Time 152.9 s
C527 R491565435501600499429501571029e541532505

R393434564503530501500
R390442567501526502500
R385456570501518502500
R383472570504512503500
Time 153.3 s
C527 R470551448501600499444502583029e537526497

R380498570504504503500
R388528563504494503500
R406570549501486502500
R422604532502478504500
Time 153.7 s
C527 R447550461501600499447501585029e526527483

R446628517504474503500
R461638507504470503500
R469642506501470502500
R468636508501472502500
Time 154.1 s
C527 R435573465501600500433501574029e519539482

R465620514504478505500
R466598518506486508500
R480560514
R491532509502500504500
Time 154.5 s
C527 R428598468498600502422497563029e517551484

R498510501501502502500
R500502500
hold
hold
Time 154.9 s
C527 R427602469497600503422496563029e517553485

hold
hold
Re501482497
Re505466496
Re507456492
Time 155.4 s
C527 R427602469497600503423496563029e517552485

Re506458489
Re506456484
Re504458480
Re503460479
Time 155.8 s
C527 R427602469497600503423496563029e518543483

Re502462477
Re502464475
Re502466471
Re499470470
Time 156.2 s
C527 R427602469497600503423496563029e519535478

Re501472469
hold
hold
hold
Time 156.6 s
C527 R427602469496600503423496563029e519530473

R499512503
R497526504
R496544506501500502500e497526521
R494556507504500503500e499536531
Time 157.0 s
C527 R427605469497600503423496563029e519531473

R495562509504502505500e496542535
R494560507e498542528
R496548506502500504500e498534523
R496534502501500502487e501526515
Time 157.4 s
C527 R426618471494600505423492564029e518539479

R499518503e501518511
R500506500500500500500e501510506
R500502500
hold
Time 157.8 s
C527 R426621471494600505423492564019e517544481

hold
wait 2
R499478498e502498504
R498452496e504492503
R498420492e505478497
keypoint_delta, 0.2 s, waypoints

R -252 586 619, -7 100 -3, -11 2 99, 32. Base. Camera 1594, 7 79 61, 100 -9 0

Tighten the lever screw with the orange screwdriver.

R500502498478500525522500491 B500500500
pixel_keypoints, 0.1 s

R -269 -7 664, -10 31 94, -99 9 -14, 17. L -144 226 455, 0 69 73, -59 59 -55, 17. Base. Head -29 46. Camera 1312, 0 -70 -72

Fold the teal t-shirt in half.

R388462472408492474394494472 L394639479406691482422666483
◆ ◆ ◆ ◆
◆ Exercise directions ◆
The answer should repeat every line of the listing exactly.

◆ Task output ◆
Time 152.9 s
C527 R491565435501600499429501571029e541532505

R393434564503530501500
R390442567501526502500
R385456570501518502500
R383472570504512503500
Time 153.3 s
C527 R470551448501600499444502583029e537526497

R380498570504504503500
R388528563504494503500
R406570549501486502500
R422604532502478504500
Time 153.7 s
C527 R447550461501600499447501585029e526527483

R446628517504474503500
R461638507504470503500
R469642506501470502500
R468636508501472502500
Time 154.1 s
C527 R435573465501600500433501574029e519539482

R465620514504478505500
R466598518506486508500
R480560514
R491532509502500504500
Time 154.5 s
C527 R428598468498600502422497563029e517551484

R498510501501502502500
R500502500
hold
hold
Time 154.9 s
C527 R427602469497600503422496563029e517553485

hold
hold
Re501482497
Re505466496
Re507456492
Time 155.4 s
C527 R427602469497600503423496563029e517552485

Re506458489
Re506456484
Re504458480
Re503460479
Time 155.8 s
C527 R427602469497600503423496563029e518543483

Re502462477
Re502464475
Re502466471
Re499470470
Time 156.2 s
C527 R427602469497600503423496563029e519535478

Re501472469
hold
hold
hold
Time 156.6 s
C527 R427602469496600503423496563029e519530473

R499512503
R497526504
R496544506501500502500e497526521
R494556507504500503500e499536531
Time 157.0 s
C527 R427605469497600503423496563029e519531473

R495562509504502505500e496542535
R494560507e498542528
R496548506502500504500e498534523
R496534502501500502487e501526515
Time 157.4 s
C527 R426618471494600505423492564029e518539479

R499518503e501518511
R500506500500500500500e501510506
R500502500
hold
Time 157.8 s
C527 R426621471494600505423492564019e517544481

hold
wait 2
R499478498e502498504
R498452496e504492503
R498420492e505478497
keypoint_delta, 0.2 s, waypoints

R -252 586 619, -7 100 -3, -11 2 99, 32. Base. Camera 1594, 7 79 61, 100 -9 0

Tighten the lever screw with the orange screwdriver.

R500502498478500525522500491 B500500500
pixel_keypoints, 0.1 s

R -269 -7 664, -10 31 94, -99 9 -14, 17. L -144 226 455, 0 69 73, -59 59 -55, 17. Base. Head -29 46. Camera 1312, 0 -70 -72

Fold the teal t-shirt in half.

R388462472408492474394494472 L394639479406691482422666483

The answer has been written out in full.